Era Sócrates Brasileiro Sampaio de Souza Vieria de Oliveira (Belém, Brasil; 1954), el jugador de O Timao, todo un ídolo por su elegancia en el juego, por su filosofía de vida fuera de él, por un manual político valiente, rebelde. Era El Doctor. Querido por muchos porque siempre siguió a rajatabla su ideal, “el de ayudar a los demás”, falleció ayer en el centro hospitalario de su país en el que permanecía ingresado a causa de un choque séptico de origen intestinal, provocado por una bacteria. Fue consecuencia, en cualquier caso, de los excesos de muchos años con la bebida, algo que también defendió, aunque en los últimos años se recetara, con su ironía habitual, cerveza sin alcohol.

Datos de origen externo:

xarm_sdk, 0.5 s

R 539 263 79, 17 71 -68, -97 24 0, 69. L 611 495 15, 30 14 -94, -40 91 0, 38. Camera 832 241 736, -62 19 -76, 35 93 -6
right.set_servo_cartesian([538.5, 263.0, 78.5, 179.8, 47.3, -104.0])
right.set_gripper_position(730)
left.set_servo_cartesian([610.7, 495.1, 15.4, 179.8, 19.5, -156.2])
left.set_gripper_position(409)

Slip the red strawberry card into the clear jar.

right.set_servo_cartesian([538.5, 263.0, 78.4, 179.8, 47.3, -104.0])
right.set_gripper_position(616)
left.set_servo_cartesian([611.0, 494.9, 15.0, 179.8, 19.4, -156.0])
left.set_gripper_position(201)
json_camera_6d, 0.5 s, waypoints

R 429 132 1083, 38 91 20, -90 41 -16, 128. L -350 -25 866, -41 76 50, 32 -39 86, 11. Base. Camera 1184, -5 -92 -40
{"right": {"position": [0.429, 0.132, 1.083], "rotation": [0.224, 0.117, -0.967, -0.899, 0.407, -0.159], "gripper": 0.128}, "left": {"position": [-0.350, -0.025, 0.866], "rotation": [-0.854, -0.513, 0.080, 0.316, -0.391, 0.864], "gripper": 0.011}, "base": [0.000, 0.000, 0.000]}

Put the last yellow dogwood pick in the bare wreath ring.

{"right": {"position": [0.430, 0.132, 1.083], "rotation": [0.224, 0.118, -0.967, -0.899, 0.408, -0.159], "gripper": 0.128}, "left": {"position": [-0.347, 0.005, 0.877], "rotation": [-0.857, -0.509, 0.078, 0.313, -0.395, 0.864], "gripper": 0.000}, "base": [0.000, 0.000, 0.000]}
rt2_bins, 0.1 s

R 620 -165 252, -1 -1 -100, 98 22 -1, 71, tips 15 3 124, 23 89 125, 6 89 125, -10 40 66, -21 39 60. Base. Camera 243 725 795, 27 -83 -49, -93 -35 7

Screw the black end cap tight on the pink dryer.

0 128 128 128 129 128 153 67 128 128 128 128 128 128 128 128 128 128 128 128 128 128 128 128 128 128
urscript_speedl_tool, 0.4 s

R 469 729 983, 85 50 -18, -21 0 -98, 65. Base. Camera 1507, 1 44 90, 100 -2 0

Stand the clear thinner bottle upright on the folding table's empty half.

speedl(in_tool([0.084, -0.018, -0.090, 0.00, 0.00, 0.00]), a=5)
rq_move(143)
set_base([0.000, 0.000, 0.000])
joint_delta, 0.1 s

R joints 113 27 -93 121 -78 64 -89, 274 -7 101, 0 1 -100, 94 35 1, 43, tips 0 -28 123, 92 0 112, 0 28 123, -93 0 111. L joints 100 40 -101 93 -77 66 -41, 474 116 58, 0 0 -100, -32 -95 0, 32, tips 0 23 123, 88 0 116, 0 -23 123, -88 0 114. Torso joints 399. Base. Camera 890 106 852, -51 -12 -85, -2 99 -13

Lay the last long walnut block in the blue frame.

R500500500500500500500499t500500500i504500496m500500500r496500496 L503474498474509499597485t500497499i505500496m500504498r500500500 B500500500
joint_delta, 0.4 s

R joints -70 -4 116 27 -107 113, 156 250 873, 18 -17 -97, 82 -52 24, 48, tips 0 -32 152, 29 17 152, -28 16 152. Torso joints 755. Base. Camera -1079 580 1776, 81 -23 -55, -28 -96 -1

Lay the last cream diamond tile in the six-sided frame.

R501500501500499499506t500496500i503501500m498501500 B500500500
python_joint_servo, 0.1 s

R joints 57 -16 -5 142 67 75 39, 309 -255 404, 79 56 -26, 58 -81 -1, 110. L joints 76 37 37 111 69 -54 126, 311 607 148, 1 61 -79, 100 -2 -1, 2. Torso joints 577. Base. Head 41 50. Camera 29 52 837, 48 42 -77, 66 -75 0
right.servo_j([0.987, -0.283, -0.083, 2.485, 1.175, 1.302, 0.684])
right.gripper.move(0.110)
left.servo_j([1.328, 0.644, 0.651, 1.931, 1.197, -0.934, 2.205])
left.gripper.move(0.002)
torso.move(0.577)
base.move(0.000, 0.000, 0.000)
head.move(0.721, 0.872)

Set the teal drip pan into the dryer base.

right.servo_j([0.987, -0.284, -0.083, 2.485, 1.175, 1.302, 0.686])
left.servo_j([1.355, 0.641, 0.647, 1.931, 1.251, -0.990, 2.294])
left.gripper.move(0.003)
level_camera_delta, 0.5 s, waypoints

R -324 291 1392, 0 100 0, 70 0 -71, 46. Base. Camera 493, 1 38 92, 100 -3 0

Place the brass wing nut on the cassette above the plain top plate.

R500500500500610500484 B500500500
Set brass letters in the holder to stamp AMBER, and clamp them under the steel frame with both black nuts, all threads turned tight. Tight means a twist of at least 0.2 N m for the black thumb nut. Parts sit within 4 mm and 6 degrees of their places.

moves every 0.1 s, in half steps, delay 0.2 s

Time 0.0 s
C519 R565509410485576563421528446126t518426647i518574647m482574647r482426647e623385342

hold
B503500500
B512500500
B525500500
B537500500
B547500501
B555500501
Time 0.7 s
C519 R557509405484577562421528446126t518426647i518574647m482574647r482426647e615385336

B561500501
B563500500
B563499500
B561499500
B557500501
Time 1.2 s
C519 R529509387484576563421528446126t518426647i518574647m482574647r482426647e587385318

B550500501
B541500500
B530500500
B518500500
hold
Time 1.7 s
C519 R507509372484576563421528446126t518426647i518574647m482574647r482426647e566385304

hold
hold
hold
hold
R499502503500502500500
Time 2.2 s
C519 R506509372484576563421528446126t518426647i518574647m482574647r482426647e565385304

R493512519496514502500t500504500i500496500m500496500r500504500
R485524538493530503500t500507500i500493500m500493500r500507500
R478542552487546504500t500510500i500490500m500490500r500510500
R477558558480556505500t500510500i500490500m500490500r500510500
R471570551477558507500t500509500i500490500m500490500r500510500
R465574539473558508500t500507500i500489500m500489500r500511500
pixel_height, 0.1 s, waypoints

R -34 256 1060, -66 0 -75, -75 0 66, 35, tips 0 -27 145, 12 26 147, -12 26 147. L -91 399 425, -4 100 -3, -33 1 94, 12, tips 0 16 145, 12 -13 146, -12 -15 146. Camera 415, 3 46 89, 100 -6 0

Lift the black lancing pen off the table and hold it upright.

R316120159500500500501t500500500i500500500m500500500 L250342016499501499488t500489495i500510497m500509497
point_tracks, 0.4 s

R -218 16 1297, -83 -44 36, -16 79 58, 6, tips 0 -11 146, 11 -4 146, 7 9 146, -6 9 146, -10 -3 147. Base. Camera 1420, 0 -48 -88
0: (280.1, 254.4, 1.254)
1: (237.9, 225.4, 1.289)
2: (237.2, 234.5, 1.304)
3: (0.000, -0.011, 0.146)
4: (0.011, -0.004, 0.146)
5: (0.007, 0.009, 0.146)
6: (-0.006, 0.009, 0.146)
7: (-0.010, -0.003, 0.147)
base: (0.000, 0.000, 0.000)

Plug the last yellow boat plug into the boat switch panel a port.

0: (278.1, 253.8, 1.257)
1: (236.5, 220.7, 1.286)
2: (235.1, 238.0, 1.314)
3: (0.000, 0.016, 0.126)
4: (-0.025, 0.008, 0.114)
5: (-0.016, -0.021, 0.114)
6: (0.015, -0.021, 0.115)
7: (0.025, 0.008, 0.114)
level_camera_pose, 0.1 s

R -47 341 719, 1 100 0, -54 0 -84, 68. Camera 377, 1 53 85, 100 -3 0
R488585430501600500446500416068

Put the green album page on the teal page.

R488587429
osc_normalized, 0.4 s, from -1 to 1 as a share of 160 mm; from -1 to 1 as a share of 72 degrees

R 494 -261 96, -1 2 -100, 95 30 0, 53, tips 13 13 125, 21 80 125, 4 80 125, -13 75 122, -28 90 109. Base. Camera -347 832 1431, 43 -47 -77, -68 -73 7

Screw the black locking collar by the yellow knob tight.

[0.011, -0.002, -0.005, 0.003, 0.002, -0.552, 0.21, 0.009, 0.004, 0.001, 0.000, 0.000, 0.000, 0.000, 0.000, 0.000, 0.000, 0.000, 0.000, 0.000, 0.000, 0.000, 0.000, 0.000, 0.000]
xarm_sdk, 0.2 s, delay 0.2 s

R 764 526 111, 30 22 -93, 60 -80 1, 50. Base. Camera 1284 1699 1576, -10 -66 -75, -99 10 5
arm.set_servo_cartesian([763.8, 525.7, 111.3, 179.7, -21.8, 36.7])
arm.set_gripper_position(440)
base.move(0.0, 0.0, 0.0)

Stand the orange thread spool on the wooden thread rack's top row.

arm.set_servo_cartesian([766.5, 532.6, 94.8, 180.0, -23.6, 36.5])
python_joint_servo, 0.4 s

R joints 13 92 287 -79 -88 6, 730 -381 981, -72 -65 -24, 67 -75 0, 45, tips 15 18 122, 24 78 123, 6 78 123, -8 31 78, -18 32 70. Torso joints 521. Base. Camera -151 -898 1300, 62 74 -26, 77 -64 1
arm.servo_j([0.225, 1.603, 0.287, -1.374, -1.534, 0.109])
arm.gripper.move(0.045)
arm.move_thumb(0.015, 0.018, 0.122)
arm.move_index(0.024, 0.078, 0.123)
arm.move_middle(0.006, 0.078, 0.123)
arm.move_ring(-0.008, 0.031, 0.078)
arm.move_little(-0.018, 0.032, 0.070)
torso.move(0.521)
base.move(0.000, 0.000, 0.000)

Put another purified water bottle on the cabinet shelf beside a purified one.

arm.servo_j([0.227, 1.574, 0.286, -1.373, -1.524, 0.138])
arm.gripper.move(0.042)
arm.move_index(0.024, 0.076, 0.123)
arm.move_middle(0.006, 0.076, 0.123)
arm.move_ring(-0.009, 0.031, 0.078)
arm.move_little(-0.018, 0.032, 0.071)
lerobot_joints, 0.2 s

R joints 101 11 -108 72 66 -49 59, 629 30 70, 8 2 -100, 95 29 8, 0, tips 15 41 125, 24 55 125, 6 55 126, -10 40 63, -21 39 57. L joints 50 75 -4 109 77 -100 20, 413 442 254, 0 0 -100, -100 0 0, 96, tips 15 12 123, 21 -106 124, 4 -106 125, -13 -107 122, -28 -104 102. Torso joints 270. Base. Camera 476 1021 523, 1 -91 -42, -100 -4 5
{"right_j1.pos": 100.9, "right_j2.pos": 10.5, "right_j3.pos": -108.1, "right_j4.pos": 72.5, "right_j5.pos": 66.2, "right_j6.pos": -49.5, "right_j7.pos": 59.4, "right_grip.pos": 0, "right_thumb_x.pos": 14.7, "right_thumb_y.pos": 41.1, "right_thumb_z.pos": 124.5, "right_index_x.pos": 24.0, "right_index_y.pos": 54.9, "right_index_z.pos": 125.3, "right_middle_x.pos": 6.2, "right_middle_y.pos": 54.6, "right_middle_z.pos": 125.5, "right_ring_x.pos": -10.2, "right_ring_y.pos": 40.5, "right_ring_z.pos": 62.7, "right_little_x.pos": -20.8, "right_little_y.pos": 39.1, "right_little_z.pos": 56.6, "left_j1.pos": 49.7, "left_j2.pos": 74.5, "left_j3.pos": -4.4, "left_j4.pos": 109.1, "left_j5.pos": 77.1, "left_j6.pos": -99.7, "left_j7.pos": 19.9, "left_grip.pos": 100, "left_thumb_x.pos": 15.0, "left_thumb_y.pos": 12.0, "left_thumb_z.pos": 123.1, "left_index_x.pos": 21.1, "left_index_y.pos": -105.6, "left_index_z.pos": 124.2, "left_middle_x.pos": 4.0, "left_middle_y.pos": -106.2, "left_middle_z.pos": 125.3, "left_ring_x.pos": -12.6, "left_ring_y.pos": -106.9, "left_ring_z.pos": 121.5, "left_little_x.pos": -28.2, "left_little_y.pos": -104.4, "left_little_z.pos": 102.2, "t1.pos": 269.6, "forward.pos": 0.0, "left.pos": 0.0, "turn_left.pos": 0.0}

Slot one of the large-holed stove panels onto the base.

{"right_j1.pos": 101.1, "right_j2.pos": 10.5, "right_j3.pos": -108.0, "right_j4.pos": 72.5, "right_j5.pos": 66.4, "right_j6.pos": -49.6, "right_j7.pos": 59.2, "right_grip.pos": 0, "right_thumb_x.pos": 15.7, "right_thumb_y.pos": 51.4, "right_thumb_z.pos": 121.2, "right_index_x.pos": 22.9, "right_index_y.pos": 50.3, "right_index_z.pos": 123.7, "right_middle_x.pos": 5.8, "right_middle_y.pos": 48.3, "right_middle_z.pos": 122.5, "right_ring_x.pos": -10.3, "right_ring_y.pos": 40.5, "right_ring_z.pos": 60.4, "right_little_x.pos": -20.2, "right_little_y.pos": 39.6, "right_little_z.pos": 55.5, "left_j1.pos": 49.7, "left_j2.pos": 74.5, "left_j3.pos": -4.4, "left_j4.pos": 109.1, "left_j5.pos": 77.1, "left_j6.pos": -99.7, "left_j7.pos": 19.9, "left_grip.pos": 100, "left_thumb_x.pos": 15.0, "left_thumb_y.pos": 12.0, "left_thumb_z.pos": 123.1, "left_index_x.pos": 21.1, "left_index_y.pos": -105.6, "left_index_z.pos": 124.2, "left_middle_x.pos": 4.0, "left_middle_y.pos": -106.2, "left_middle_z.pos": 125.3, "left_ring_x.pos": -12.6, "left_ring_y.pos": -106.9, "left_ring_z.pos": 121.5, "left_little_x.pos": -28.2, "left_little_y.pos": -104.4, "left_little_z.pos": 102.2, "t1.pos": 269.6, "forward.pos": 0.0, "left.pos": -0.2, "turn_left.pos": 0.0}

Para Sócrates el balón fue un adorno de los libros en su infancia, azuzado por su padre -admirador de los filósofos griegos- para que ejerciera una “profesión digna”.
Siempre le atrajo la medicina, pero su talento no estaba en las manos, sino en los pies, minúsculos (calzaba un 37; algo extraño en alguien de 1,93 metros) y un tanto deformados porque tenía un hueso desencajado en el talón, lo que le permitía tirar, por ejemplo, penaltis de tacón con una fuerza extraordinaria.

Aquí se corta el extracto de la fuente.